Functional Adaptation Principles:

• Temperature-Activity Relationships:

  • Activity likely peaks at temperatures matching physiological conditions (95-106°C)

  • May retain some functionality at lower temperatures, allowing laboratory study

• Stability-Function Trade-offs:

  • Reveals how proteins balance the competing demands of thermostability and maintained function

  • Identifies which regions can be rigidified and which must retain flexibility

• Adaptation to Cellular Environment:

  • SRP19 functions within the context of H. butylicus's cellular environment

  • May depend on specific ionic conditions (e.g., salt concentration of 17 g NaCl/L)

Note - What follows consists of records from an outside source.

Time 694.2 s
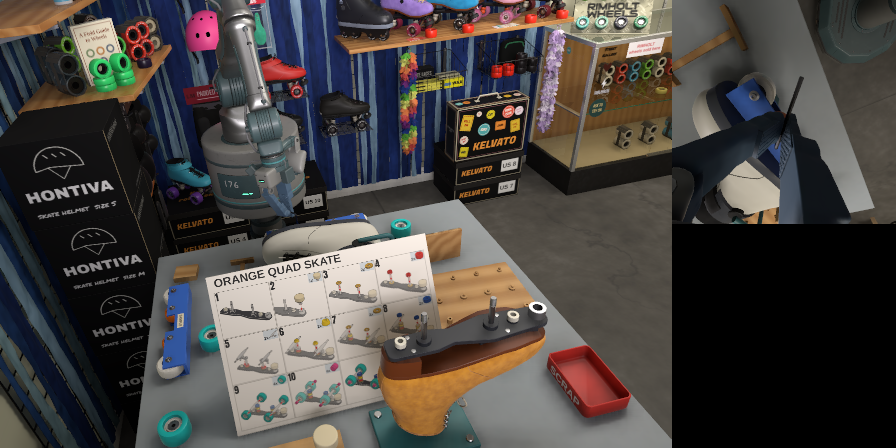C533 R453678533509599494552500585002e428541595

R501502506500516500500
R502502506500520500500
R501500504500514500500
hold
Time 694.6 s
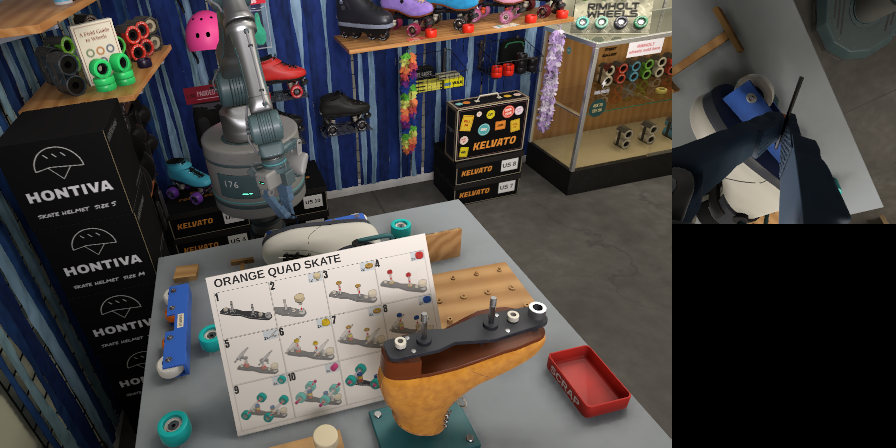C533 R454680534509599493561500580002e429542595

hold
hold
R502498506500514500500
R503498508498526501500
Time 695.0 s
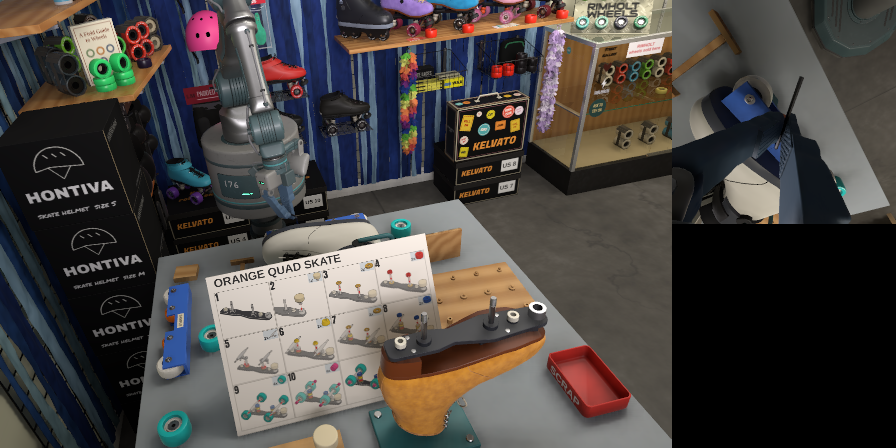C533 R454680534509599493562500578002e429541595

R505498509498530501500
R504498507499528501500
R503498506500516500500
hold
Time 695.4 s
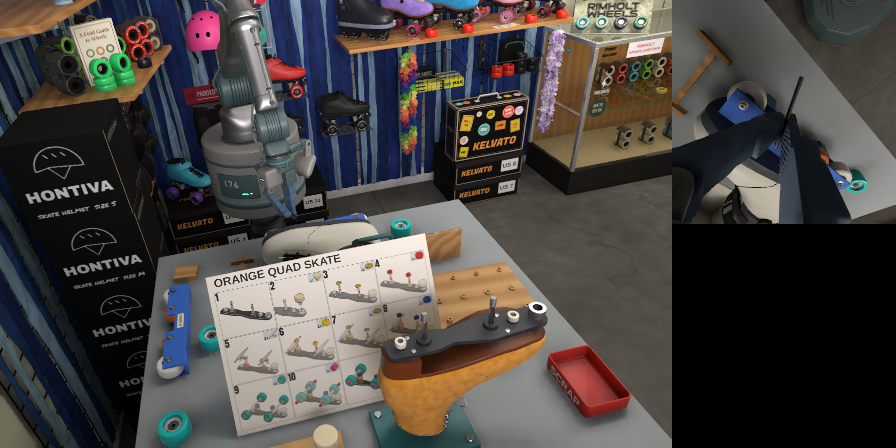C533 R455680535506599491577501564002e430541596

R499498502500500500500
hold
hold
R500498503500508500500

  • Could require interaction with other thermoadapted cellular components

Application to Protein Engineering:

The principles derived from studying H. butylicus SRP19 have broader implications:

• Rational Design of Thermostable Proteins:

  • Identifies transferable features for engineering proteins with enhanced thermostability

  • Reveals which stabilizing strategies maintain functionality

• Biotechnological Applications:

  • Template for designing proteins for high-temperature industrial processes

  • Insights into creating thermostable enzymes for biocatalysis

• Synthetic Biology Approaches:

  • Building blocks for designing biological systems that function under extreme conditions

  • Models for minimal cellular systems with enhanced robustness

The analysis of H. butylicus SRP19 contributes to our fundamental understanding of how essential cellular machinery can be adapted to function under conditions approaching the upper temperature limits of life, while maintaining the precise interactions required for protein targeting and cellular viability.